In questa settima puntata vi riportiamo un’intervista fatta a due solidali di Popoli in Arte residenti a Ventimiglia. Ci racconteranno della loro associazione e di come vivono da cittadine la situazione di Ventimiglia.

  1. Che cos’è Popoli in arte? È un’associazione nata dieci  anni fa da persone che vivevano  in diverse parti  del Mondo – Brasile, Haiti, Ventimiglia – e che condividevano un sogno: quello della diffusione dell’educazione popolare secondo il metodo Freire. Consiste nell’attivazione di processi di coscientizzazione, quindi di cittadinanza attiva dal basso, che favoriscano il dialogo tra le parti Sud e Nord del Mondo, tra il Primo Mondo e il Secondo Mondo. È un processo di consapevolezza che può essere liberatorio e può portare a una società più inclusiva.
  2. Tu sei di Ventimiglia?
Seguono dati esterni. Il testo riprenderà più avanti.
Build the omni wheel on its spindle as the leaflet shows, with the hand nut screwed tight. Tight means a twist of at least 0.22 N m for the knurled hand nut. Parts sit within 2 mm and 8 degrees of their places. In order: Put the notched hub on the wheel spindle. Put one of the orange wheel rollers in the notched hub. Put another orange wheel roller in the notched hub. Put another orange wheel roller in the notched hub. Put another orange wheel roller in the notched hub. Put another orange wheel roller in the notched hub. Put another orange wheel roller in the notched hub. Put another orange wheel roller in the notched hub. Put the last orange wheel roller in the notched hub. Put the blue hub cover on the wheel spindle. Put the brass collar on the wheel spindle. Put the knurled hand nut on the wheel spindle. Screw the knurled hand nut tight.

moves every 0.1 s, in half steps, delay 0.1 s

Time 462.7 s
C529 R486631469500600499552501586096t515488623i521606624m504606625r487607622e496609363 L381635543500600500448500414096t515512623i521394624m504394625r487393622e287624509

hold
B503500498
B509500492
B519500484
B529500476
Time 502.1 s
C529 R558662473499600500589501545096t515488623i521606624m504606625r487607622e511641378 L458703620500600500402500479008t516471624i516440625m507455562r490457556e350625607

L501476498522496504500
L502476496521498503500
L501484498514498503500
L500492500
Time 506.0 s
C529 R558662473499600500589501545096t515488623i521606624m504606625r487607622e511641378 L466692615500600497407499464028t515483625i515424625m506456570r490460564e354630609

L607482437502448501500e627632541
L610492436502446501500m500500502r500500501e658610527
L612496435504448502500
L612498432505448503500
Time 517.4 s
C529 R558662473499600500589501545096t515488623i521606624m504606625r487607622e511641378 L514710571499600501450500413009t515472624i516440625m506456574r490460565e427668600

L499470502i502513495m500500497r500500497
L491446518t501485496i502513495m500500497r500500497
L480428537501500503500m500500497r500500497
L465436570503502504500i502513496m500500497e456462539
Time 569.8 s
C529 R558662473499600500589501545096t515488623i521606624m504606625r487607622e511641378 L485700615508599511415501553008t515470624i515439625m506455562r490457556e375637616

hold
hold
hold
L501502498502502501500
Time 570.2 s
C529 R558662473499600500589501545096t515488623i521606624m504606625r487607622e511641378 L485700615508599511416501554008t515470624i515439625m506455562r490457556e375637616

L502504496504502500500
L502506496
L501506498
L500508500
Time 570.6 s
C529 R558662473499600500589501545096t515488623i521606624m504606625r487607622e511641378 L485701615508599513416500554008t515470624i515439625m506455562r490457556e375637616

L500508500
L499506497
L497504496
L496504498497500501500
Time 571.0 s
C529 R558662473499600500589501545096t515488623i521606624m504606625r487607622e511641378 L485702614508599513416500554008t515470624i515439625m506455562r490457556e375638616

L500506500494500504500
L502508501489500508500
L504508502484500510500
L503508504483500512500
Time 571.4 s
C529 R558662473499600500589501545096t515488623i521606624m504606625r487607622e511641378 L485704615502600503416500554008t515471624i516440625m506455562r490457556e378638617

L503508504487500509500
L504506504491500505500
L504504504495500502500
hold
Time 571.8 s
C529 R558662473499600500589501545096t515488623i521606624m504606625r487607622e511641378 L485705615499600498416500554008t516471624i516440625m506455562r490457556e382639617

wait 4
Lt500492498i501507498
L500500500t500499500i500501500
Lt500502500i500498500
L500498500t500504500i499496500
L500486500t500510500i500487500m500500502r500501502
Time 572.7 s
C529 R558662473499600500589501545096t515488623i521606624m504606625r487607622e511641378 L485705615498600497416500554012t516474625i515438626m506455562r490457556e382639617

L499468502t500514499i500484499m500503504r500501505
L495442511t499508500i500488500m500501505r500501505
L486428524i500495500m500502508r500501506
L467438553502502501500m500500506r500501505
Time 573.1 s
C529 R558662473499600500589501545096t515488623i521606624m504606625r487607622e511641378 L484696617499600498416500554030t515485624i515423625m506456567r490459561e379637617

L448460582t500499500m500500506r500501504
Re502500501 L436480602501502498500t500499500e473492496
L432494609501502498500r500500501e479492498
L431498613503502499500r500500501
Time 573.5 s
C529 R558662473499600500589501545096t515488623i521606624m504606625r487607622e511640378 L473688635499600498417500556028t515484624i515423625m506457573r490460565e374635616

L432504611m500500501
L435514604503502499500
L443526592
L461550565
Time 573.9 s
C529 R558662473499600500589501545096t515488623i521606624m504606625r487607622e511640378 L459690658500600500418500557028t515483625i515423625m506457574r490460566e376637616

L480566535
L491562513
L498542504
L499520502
Sono una napoletana trapiantata a Ventimiglia da dieci anni. froont a  -Come hai visto in questi anni l’evolversi del flusso migratorio qui a Ventimiglia?  Ventimiglia è una terra di confine e ovunque c’è un confine c’è un flusso migratorio costante. Se vai a guardare studi fatti da enti importanti nel passato, vedrai che qui c’era da vent’anni un flusso continuo di afghani che sono sempre passati inosservati e nessuno ha mai notato il fenomeno, eppure c’erano. La situazione è diventata un’emergenza per la città nel Giugno 2015, credo, perché il colore della pelle delle persone che passano da qui è cambiato. Gli afghani sono più o meno bianchi, i profughi che sono incominciati ad arrivare – sudanesi, etiopi eritrei- sono neri. Il cambiamento di colore ha reso il fenomeno più visibile.
  3. Che reazione hanno avuto i ventimigliesi? Guarda, la mia opinione è questa: nei primissimi mesi (metà Giugno 2015) fino a quando è stato creato il primo campo della Croce Rossa – quello vicino alla stazione- la cittadinanza aveva risposto in modo molto solidale. C’erano persone che portavano i panini, prodotti per i bambini, si fermavano in stazione per avere dei momenti di intrattenimento e di gioco con chi era lì. Dopo la creazione del primo campo della Croce Rossa, c’è stata una divaricazione tra chi ha cominciato a vivere questa presenza come un’occasione per essere solidale e chi ha cominciato a viverla come un problema.
  4. Attualmente la cittadinanza lo vive più come un problema? Abbiamo assistito a due cortei contro i migranti in queste ultime settimane.  Si la cittadinanza, non tutta, lo vive come un problema.  Ventimiglia è composta da 23000 abitanti e in quel corteo c’erano all’incirca un centinaio di persone, una rappresentazione della cittadinanza veramente esigua, però molto rumorosa, perché come al solito il bene non fa rumore. Da due anni e più c’è un esercito di persone, molto più numeroso, che si occupa della questione migranti in modo solidale, inclusivo e affettivo, mantenendo così una certa pace sociale, poiché fornendo loro cibo e cure mediche, hanno evitato che ci fossero troppe tensioni. C’è comunque gente al fiume, ma grazie all’assistenza della Chiesa delle Gianchette, della Caritas e dei solidali indipendenti hanno mantenuto la citta più pulita, ordinata e arginato in qualche modo il fenomeno. Credo che come sempre, quando c’è tensione sociale c’è bisogno di un capro espiatorio. Qui a Ventimiglia si utilizzano i migranti, ma sono questioni che non funzionerebbero a prescindere dalla loro presenza.
  5. Quante persone sono presenti attualmente a Ventimiglia, il fattore emergenza è ancora molto forte? Per quanto mi riguarda l’emergenza depo c’è anche con una sola persona che ha bisogno di essere accolta e assistita. I flussi sono diminuiti soltanto apparentemente, perché queste persone vengono identificate, raccolte e trasferite a Taranto. Si è creato questo gioco dell’oca, uno spostamento dal territorio per cui la pressione viene illusoriamente diminuita, mentre in realtà è solo allontanata momentaneamente. Comunque secondo me ci sono almeno 1000 persone sul territorio, sono meno visibili perché si proteggono e nascondono di più, sono meno in centro e più in periferia e questo da l’illusione che non ci siano, ma il problema è semplicemente nascosto.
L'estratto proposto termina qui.